Disclosure of Invention
In order to solve the technical problems, the invention provides a document image classification method and device based on multi-mode structured information fusion. The following technical scheme is adopted:
the document image classification method based on multi-mode structured information fusion comprises the following steps:
step 1, performing layout analysis on a document image to be classified, and locating a key area;
step 2, extracting text key information from the key areas according to types;
step 3, word segmentation and word vector extraction are respectively carried out on the text key information;
and 4, classifying the documents based on the word vectors and the types to which the word vectors belong.
Optionally, in step 1, the key area is a title, a text, a graph title, a table title, and a stamp.
By adopting the technical scheme, firstly, layout analysis is carried out on the document image, and key areas in the document image, such as titles, characters, figures, figure titles, tables, table titles, seals and the like, are positioned; then extracting text key information of the region according to the type of the key region, then carrying out word segmentation and word vector extraction on the text key information, and finally merging all word vectors to classify.
The method can realize rapid and accurate classified filing and identification processing of a large number of electronic materials, and can effectively avoid classification difficulty and misclassification caused by different shooting environments; the problem of text recognition caused by paper material deformation can be solved; the problems of partial shielding of characters by seals or other things, incomplete documents, titles of some documents, no titles of some documents and complicated material content can be solved.
Optionally, in step 1, the key area is located based on the layout analysis algorithm.
By adopting the technical scheme, the key region can be rapidly positioned by specifically using the LayoutLM algorithm.
Optionally, in step 2, the specific method for extracting the text key information respectively includes:
for the title area, text detection and text recognition are carried out to obtain text content which is used as key information;
for a text region, performing text detection, text recognition, semantic entity recognition and relation extraction to obtain a plurality of key-value pairs, and taking a key as key information;
for the graph, if the corresponding icon questions exist, text detection and text recognition are carried out on the icon questions to obtain text contents, the text contents are used as key information, if the corresponding icon questions do not exist, the graph is used for generating text description, and the text description is used as key information;
if the table title exists in the table, text detection and text recognition are carried out on the table title to obtain text content serving as key information; if the title does not exist, treating according to the text area, and acquiring key information;
for the seal, text recognition is adopted to extract text content in the seal as key information.
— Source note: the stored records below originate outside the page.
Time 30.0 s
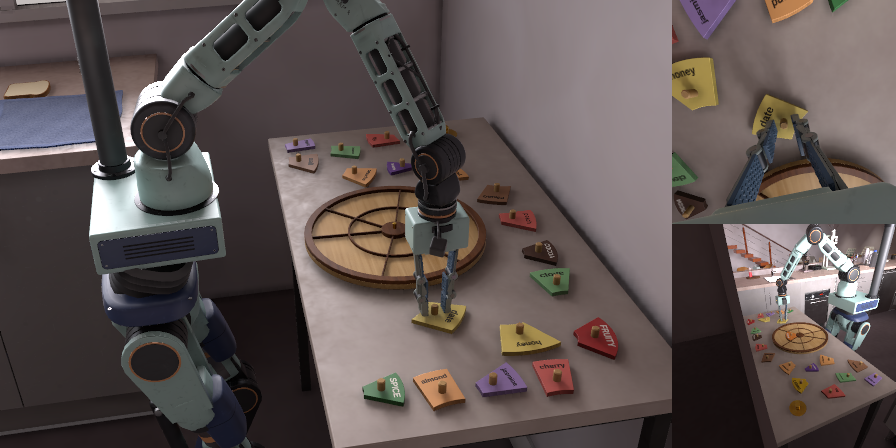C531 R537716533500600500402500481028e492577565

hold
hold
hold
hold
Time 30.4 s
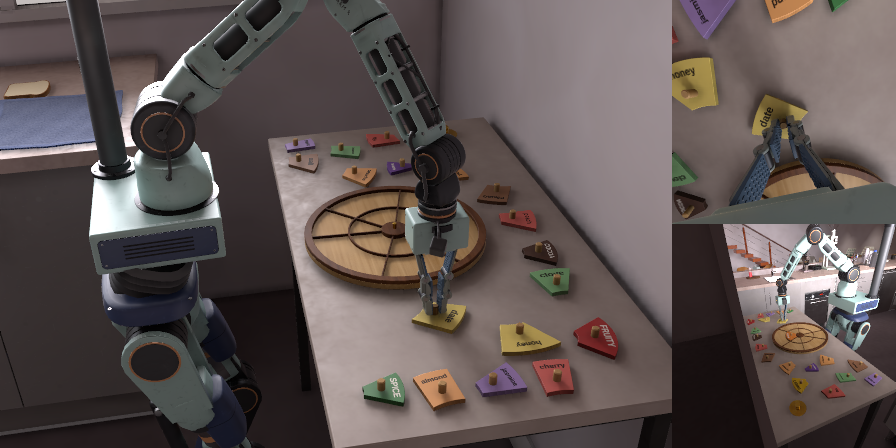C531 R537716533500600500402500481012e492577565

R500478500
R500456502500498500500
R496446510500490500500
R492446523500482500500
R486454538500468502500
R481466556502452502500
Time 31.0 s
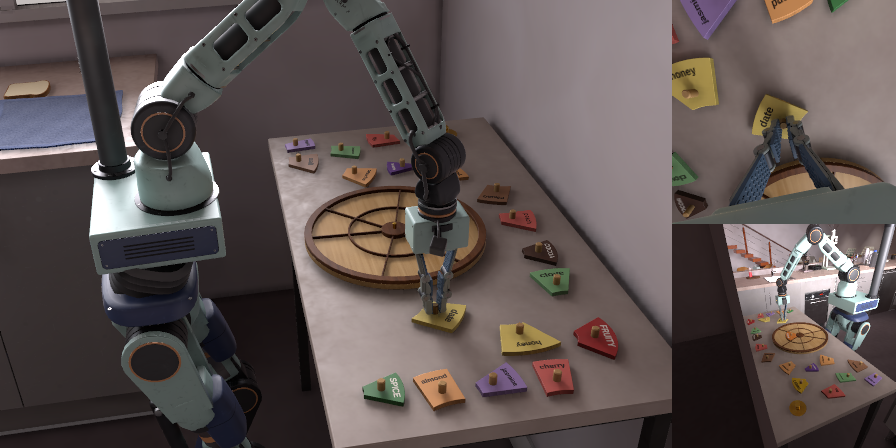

Optionally, in extracting text key information of the title region, text detection is performed based on DBNet or FCENT, and text recognition is performed based on CRNN+CTC;
in the text key information extraction of the text region, semantic entity identification is to classify each detected text based on a LayoutXLM model, and the types comprise keys, values and titles;
the relation extraction is based on pairing key and value based on a LayoutXLM model;
in the text key information extraction of the graph, viT or CNN+LSTM is adopted to generate text description.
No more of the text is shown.